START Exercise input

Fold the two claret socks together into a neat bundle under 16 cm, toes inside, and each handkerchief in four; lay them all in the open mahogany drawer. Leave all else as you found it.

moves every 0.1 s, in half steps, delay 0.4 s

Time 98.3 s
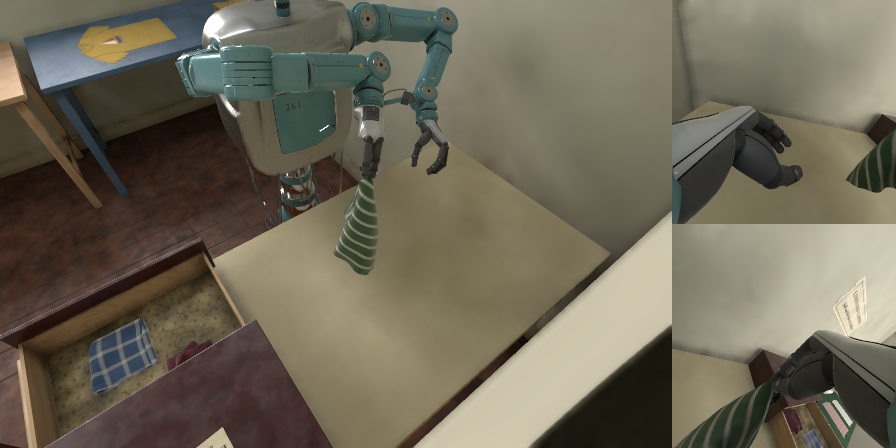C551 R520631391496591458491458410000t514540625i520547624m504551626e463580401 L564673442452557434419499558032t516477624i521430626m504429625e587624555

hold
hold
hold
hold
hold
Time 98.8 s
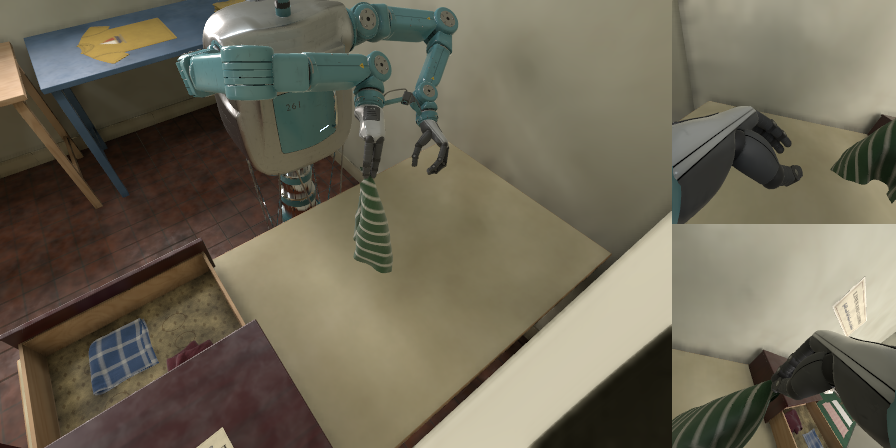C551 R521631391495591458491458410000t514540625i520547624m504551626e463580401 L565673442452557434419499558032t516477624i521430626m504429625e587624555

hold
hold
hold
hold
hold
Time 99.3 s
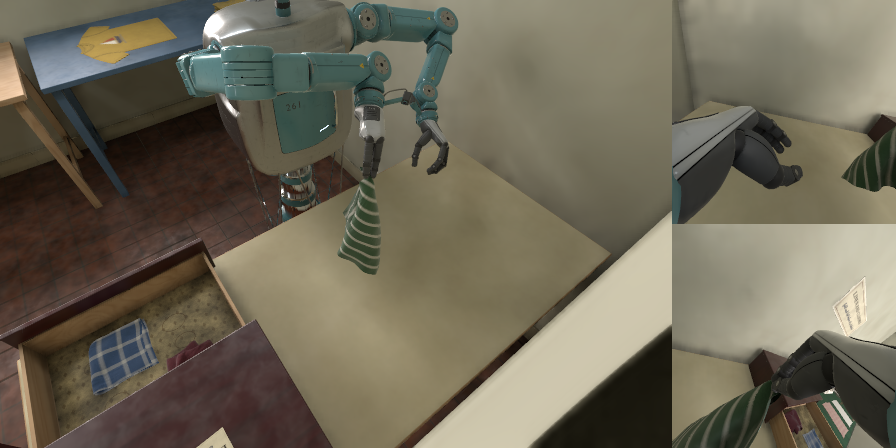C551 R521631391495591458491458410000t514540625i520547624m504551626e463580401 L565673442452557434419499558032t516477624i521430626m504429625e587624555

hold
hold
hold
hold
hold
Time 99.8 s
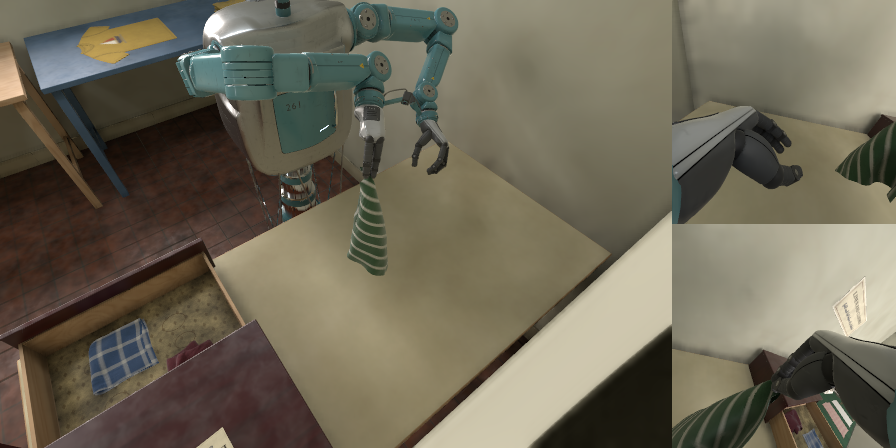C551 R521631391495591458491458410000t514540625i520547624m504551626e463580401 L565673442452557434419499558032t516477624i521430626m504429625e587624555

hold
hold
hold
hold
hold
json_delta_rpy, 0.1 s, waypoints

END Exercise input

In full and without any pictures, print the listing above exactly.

Fold the two claret socks together into a neat bundle under 16 cm, toes inside, and each handkerchief in four; lay them all in the open mahogany drawer. Leave all else as you found it.

moves every 0.1 s, in half steps, delay 0.4 s

Time 98.3 s
C551 R520631391496591458491458410000t514540625i520547624m504551626e463580401 L564673442452557434419499558032t516477624i521430626m504429625e587624555

hold
hold
hold
hold
hold
Time 98.8 s
C551 R521631391495591458491458410000t514540625i520547624m504551626e463580401 L565673442452557434419499558032t516477624i521430626m504429625e587624555

hold
hold
hold
hold
hold
Time 99.3 s
C551 R521631391495591458491458410000t514540625i520547624m504551626e463580401 L565673442452557434419499558032t516477624i521430626m504429625e587624555

hold
hold
hold
hold
hold
Time 99.8 s
C551 R521631391495591458491458410000t514540625i520547624m504551626e463580401 L565673442452557434419499558032t516477624i521430626m504429625e587624555

hold
hold
hold
hold
hold
json_delta_rpy, 0.1 s, waypoints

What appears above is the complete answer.